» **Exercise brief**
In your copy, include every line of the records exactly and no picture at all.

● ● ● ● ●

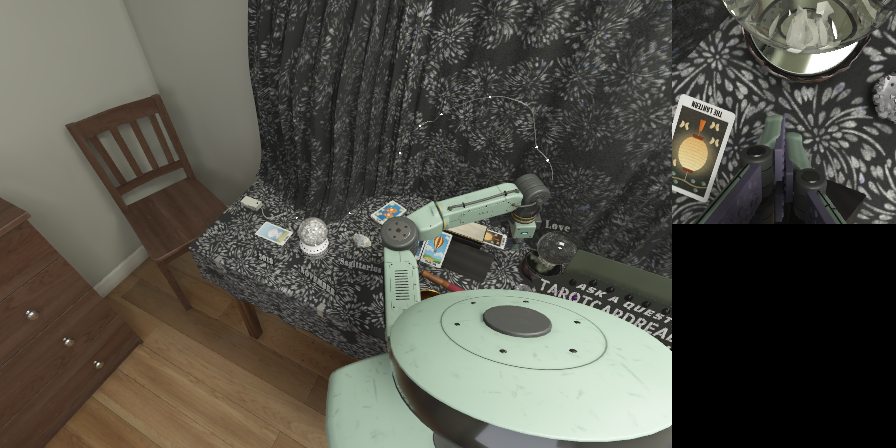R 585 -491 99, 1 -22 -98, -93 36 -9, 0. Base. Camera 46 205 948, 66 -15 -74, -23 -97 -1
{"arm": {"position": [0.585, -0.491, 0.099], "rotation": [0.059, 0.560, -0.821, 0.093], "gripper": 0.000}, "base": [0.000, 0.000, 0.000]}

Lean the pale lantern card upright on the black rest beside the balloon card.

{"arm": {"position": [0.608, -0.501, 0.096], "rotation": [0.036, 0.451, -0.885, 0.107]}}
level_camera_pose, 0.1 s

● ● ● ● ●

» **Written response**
R 585 -491 99, 1 -22 -98, -93 36 -9, 0. Base. Camera 46 205 948, 66 -15 -74, -23 -97 -1
{"arm": {"position": [0.585, -0.491, 0.099], "rotation": [0.059, 0.560, -0.821, 0.093], "gripper": 0.000}, "base": [0.000, 0.000, 0.000]}

Lean the pale lantern card upright on the black rest beside the balloon card.

{"arm": {"position": [0.608, -0.501, 0.096], "rotation": [0.036, 0.451, -0.885, 0.107]}}
level_camera_pose, 0.1 s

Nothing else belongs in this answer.